Part 4

22 3 0
                                    

Disebuah rumah sakit terlihat Alex sedang menunggu di ruang tunggu dengan penuh kecemasan yang tak berujung, ia terlihat bergemetar, panik dan pikirannya sudah mulai kacau balau. Tak lama kemudian Joong datang dengan keadaan yang panik pula untuk melihat keadaan Tee.

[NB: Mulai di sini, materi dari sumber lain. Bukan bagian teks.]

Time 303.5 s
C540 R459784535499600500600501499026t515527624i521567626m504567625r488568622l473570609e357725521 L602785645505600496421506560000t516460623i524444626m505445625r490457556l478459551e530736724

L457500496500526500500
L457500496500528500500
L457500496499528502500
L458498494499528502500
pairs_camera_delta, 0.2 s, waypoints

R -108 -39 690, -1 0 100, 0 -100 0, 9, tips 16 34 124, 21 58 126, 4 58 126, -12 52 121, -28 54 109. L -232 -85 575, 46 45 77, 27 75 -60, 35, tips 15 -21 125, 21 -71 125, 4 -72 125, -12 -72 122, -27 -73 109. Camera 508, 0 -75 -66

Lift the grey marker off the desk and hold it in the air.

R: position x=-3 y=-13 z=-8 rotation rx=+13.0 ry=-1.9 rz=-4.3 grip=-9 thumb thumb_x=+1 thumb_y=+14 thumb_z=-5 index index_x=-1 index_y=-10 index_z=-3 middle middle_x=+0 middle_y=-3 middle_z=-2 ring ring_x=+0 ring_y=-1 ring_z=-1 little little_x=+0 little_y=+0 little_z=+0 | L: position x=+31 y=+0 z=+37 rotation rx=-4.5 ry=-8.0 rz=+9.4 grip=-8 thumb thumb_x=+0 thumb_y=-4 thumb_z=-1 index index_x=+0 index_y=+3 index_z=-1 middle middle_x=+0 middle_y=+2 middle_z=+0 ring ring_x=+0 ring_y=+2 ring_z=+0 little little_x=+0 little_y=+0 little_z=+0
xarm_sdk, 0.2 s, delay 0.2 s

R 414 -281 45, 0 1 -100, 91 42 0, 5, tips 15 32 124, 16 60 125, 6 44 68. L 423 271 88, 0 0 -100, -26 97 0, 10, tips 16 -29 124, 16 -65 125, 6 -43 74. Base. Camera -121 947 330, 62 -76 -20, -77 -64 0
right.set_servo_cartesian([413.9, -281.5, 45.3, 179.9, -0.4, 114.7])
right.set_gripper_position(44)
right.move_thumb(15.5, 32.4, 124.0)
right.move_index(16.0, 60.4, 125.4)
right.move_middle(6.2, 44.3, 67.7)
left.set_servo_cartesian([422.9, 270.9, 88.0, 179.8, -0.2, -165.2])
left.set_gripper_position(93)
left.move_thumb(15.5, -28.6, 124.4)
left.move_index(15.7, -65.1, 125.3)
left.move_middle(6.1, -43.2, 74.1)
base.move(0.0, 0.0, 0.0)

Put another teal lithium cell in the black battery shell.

Melihat kedatangan pria tersebut, Alex lantas berdiri dan menghalangi jalan Joong.

"Untuk apa kau kemari?" Tanya Alex kepada Joong.

"Aku ingin melihat keadaan Tee." Balas Joong.

"Tak perlu." Sahut Alex sambil menjauhkan Joong dari pintu UGD tempat Tee sedang dirawat.

"Aku ingin melihatnya sebentar saja."

"Tapi dia tidak ingin melihatmu lagi."

"Menyingkirlah." Paksa Joong yang mulai mendorong Alex dari hadapannya.

Alex pun terpancing emosi dan ia pun langsung mendorong kembali Joong, adu dorong pun terjadi saling saling berdu kejantanan. Satu pukulan pun melayang dari Alex hingga membuat Joong tersungkur.

"Pergi kau!! Jangan pernah muncul di hadapannya lagi. Dia sudah benar-benar membencimu, dia sudah tidak menginginkan kehadiranmu di dalam hidupnya lagi. Sejak awal dia mulai membencimu dan dendam pada keluargamu."

Joong hanya melihatinya saja dan menahan emosi dengan bercak darah di tepi bibirnya.
"Pergi!!"

Keributan itu hingga mengundang para medis keluar dari IGD termasuk dokter yang menjadi mentor Tee yang bekerja di rumah sakit tersebut.

"Ada apa ini?" Tanya profesor.

"Kalian memgganggu konsentrasi para medis yang bekerja didalam sana. Jangan buat keributan disini." Ucap salah satu dokter yang ada disana.

Profesor terdiam ketika melihat Joong, tatapan mata pun tak terelakan diantara profesor dan juga Joong seolah mereka menyimpan suatu rahasia yang hanya mereka berdua ketahui saja.

"Maaf, profesor. Aku tidak bermaksud mengganggu, tapi dia yang memulai keributan." Ucap Alex.

"Joong. Pulanglah." Pinta profesor.

"Tapi aku ingin bertemu dengannya." Ungkap Joong

"Pulanglah, nak. Kau datang disaat yang kurang tepat."

"Maksudmu?" Tanya Joong.

"Tee mengalami kelumpuhan, tapi hanya bersifat sementara bukan permanen. Mungkin dibantu untuk terapi."

Profesor menjelaskan semua kondisi Tee kepada mereka berdua, tentu saja mereka shock atas apa yang telah mereka dengarkan ditambah lagi kondisi Tee yang saat ini masih kritis karena luka yang cukup parah.

.
.
.
.
.

Satu bulan kemudian ...

"Apa tidak ada cara lain untuk membuat dia tersadar?"

Terdengar samar-samar obrolan Alex dan profesor, mataku terbuka perlahan dan kupingku mulai meredam suara mereka sehingga membuatku tak mendengar apapun lagi karena ku kira mereka sudah berhenti bicara.

"Eegghhhmm .." Aku menggeram lemas dan tak lama kemudian mereka menghampiriku tapi aku tak bisa mendengar suara mereka padahal aku melihat dengan samar-samar mereka menggerakan bibir mereka.

"Kau bicara apa?" Tanyaku pada Alex.

Alex dan profesor saling melihat satu sama lain dengan tatapan yang bingung, profesor merasa bahwa ada yang salah. Beberapa saat kemudian saat mereka berdua tak ada di kamarku, aku pun berusaha untuk kabur, tubuhku masih agak lemas dan aku berjalan tertatih-tatih bahkan berpegangan pada dinding-dinding rumah sakit. Aku masuk kedalam lift dan menekan sesuka hatiku, sampailah aku diatas gedung paling tinggi di rumah sakit tersebut. Aku berjalan menuju ke tepian dan disana aku memandangi kota yang dapat ku lihat yakni menara Eiffel dan 7 tempat terindah lainnya yang mengelilingi negara Prancis ini. Aku sama sekali tidak bisa mendengar apapun bahkan suara anginpun tak ada melintas merasuk gendang telingaku.